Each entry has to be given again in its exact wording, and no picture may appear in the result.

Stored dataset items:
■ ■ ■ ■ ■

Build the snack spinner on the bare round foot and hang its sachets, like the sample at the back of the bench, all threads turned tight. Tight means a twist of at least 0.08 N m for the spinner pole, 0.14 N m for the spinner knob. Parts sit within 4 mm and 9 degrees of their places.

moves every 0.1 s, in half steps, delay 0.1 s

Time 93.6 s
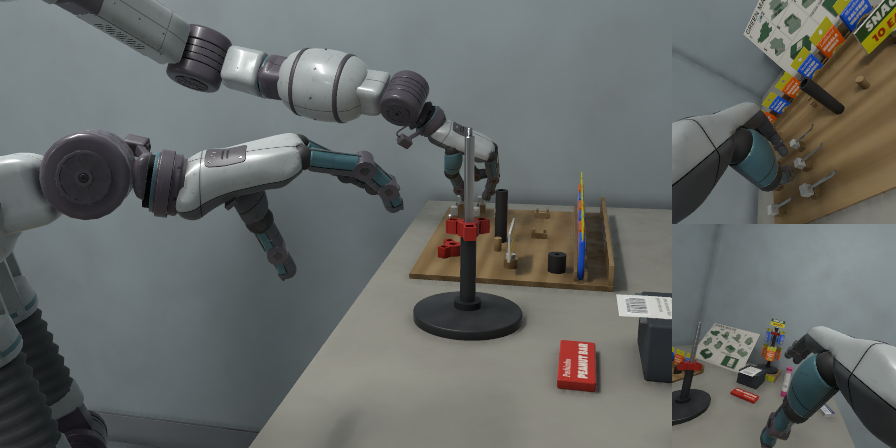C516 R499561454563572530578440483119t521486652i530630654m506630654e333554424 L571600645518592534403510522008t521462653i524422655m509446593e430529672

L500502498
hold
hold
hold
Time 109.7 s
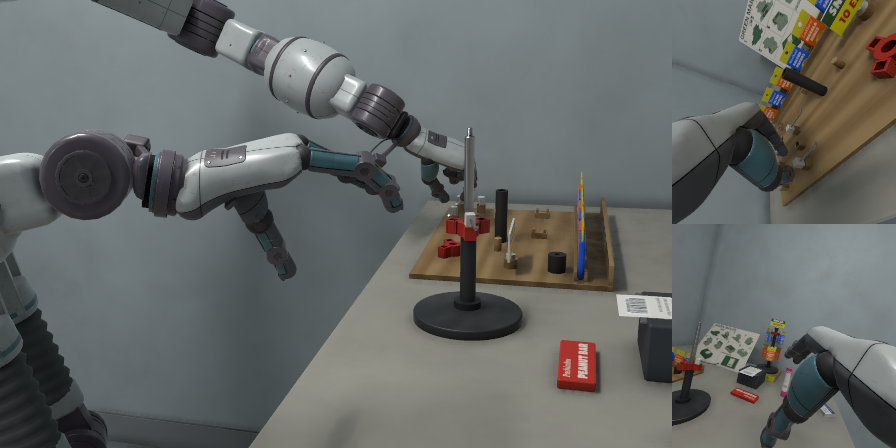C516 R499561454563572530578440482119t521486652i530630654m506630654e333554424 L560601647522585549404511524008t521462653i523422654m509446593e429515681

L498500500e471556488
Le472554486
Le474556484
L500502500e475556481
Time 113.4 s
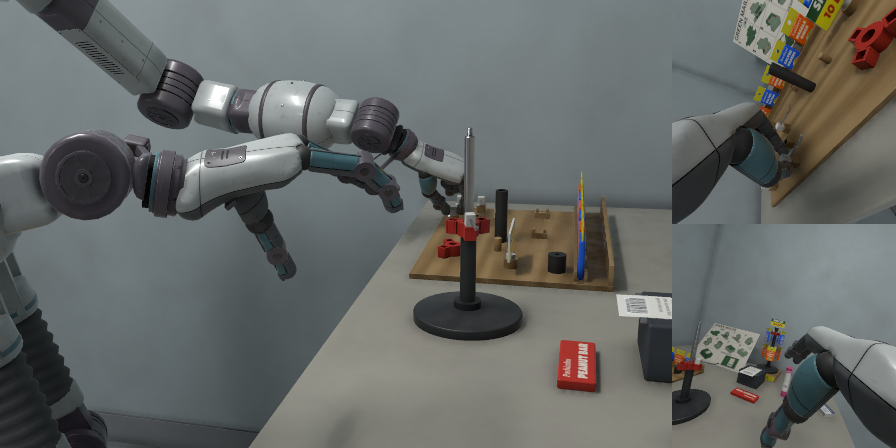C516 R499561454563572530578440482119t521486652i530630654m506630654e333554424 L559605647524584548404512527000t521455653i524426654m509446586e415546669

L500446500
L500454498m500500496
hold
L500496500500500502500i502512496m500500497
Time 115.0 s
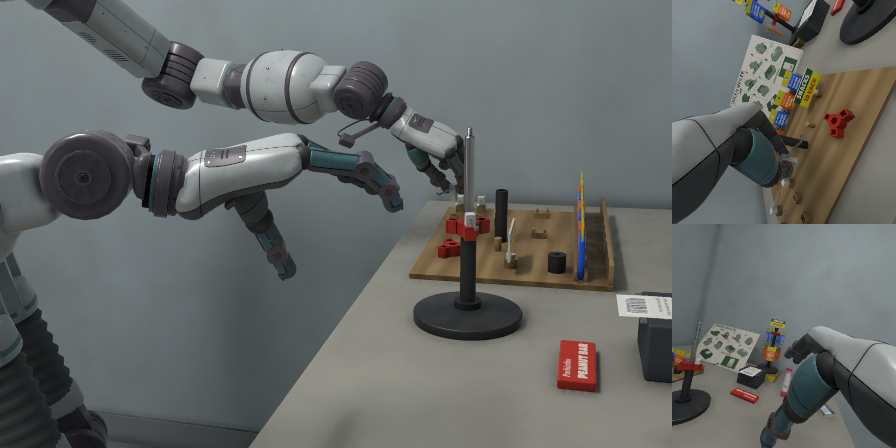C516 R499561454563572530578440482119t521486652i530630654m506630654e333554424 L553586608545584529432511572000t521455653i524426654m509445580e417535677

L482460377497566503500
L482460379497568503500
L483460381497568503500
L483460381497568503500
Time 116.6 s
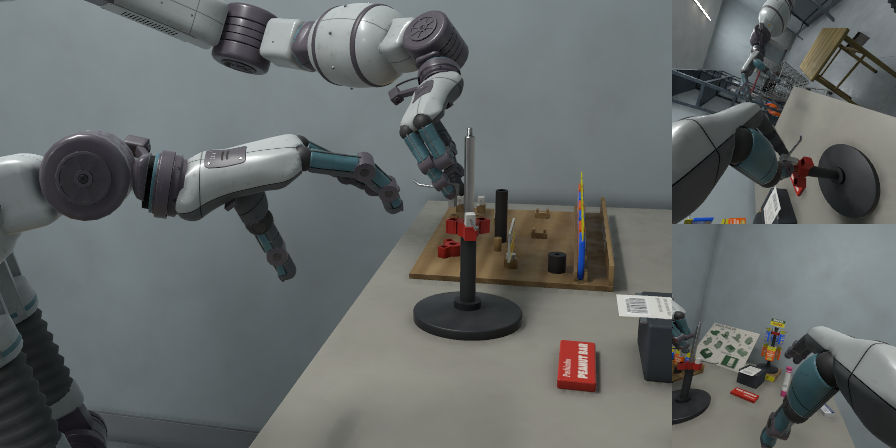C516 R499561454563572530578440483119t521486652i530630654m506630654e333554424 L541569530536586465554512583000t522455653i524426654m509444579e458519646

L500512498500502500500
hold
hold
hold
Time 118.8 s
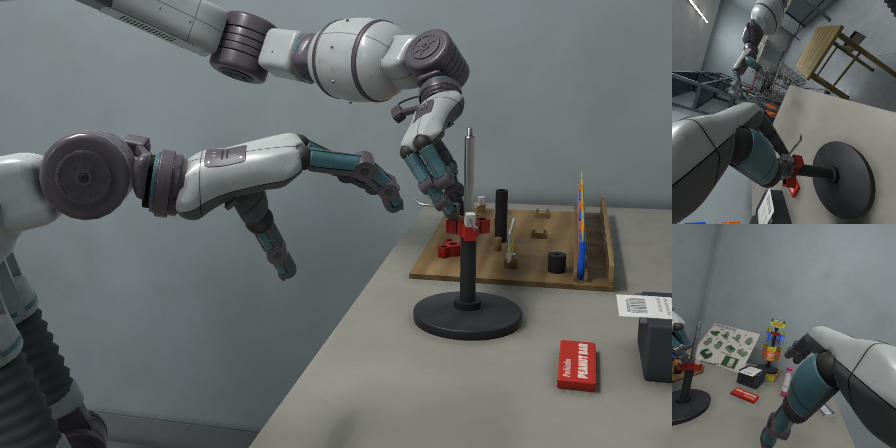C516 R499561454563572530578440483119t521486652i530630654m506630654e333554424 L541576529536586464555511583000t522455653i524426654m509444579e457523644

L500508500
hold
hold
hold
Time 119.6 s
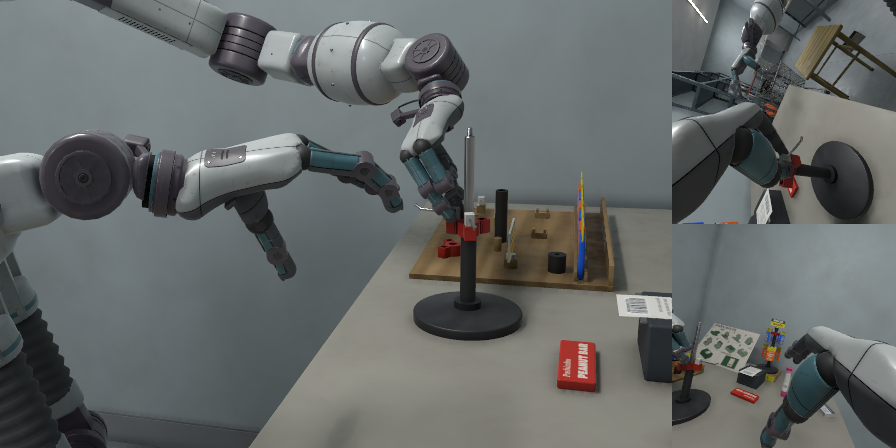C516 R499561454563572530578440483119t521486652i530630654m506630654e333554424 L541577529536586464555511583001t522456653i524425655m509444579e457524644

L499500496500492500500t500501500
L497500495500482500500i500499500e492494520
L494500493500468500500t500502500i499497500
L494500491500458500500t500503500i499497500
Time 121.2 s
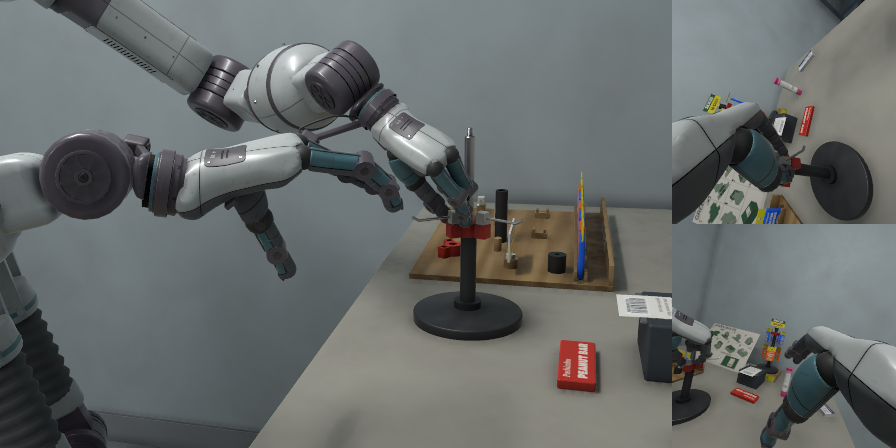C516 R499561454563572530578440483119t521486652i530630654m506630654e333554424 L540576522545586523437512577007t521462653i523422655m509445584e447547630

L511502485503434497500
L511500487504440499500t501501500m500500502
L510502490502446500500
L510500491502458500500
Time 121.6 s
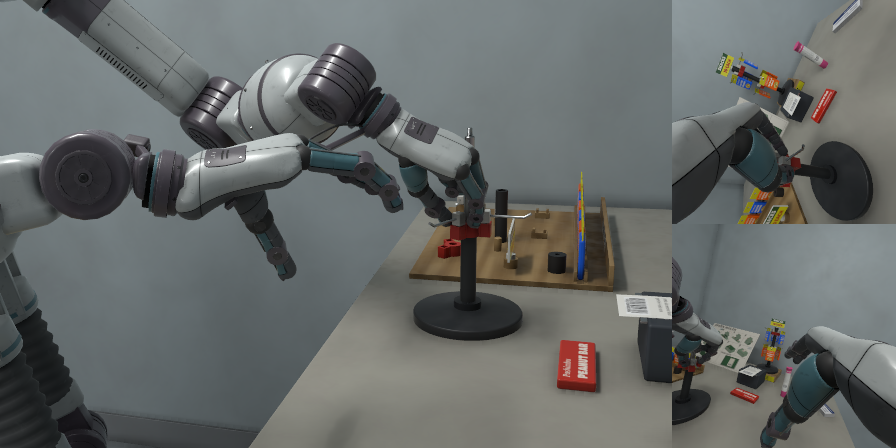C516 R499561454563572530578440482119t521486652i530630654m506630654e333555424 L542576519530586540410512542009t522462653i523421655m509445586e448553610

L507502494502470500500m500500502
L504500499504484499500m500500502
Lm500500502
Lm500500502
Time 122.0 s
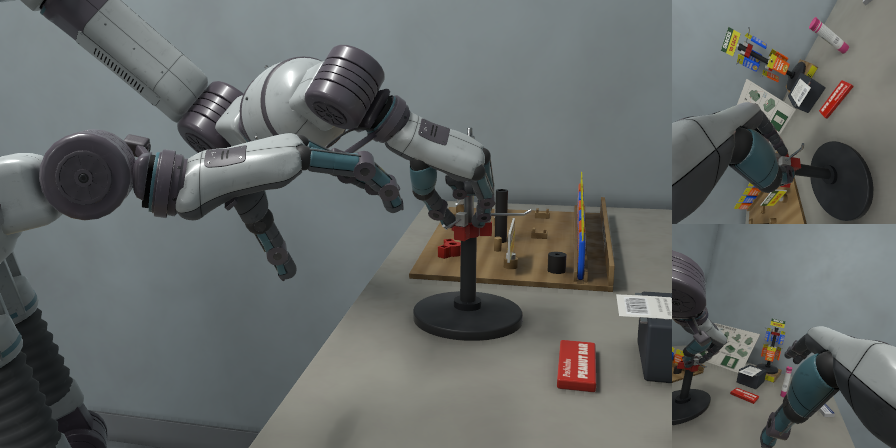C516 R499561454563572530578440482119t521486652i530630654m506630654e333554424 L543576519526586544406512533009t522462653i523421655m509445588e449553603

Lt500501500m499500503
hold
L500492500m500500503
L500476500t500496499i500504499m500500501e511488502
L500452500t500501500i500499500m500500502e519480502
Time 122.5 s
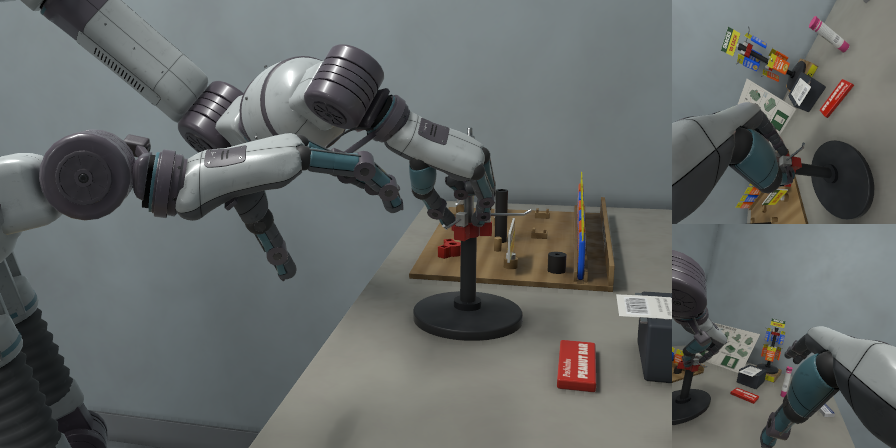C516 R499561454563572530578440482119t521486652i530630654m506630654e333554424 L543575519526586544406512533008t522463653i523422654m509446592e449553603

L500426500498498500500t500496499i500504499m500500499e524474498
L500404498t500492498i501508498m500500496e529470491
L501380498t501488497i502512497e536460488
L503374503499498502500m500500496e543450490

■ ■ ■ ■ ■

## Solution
Build the snack spinner on the bare round foot and hang its sachets, like the sample at the back of the bench, all threads turned tight. Tight means a twist of at least 0.08 N m for the spinner pole, 0.14 N m for the spinner knob. Parts sit within 4 mm and 9 degrees of their places.

moves every 0.1 s, in half steps, delay 0.1 s

Time 93.6 s
C516 R499561454563572530578440483119t521486652i530630654m506630654e333554424 L571600645518592534403510522008t521462653i524422655m509446593e430529672

L500502498
hold
hold
hold
Time 109.7 s
C516 R499561454563572530578440482119t521486652i530630654m506630654e333554424 L560601647522585549404511524008t521462653i523422654m509446593e429515681

L498500500e471556488
Le472554486
Le474556484
L500502500e475556481
Time 113.4 s
C516 R499561454563572530578440482119t521486652i530630654m506630654e333554424 L559605647524584548404512527000t521455653i524426654m509446586e415546669

L500446500
L500454498m500500496
hold
L500496500500500502500i502512496m500500497
Time 115.0 s
C516 R499561454563572530578440482119t521486652i530630654m506630654e333554424 L553586608545584529432511572000t521455653i524426654m509445580e417535677

L482460377497566503500
L482460379497568503500
L483460381497568503500
L483460381497568503500
Time 116.6 s
C516 R499561454563572530578440483119t521486652i530630654m506630654e333554424 L541569530536586465554512583000t522455653i524426654m509444579e458519646

L500512498500502500500
hold
hold
hold
Time 118.8 s
C516 R499561454563572530578440483119t521486652i530630654m506630654e333554424 L541576529536586464555511583000t522455653i524426654m509444579e457523644

L500508500
hold
hold
hold
Time 119.6 s
C516 R499561454563572530578440483119t521486652i530630654m506630654e333554424 L541577529536586464555511583001t522456653i524425655m509444579e457524644

L499500496500492500500t500501500
L497500495500482500500i500499500e492494520
L494500493500468500500t500502500i499497500
L494500491500458500500t500503500i499497500
Time 121.2 s
C516 R499561454563572530578440483119t521486652i530630654m506630654e333554424 L540576522545586523437512577007t521462653i523422655m509445584e447547630

L511502485503434497500
L511500487504440499500t501501500m500500502
L510502490502446500500
L510500491502458500500
Time 121.6 s
C516 R499561454563572530578440482119t521486652i530630654m506630654e333555424 L542576519530586540410512542009t522462653i523421655m509445586e448553610

L507502494502470500500m500500502
L504500499504484499500m500500502
Lm500500502
Lm500500502
Time 122.0 s
C516 R499561454563572530578440482119t521486652i530630654m506630654e333554424 L543576519526586544406512533009t522462653i523421655m509445588e449553603

Lt500501500m499500503
hold
L500492500m500500503
L500476500t500496499i500504499m500500501e511488502
L500452500t500501500i500499500m500500502e519480502
Time 122.5 s
C516 R499561454563572530578440482119t521486652i530630654m506630654e333554424 L543575519526586544406512533008t522463653i523422654m509446592e449553603

L500426500498498500500t500496499i500504499m500500499e524474498
L500404498t500492498i501508498m500500496e529470491
L501380498t501488497i502512497e536460488
L503374503499498502500m500500496e543450490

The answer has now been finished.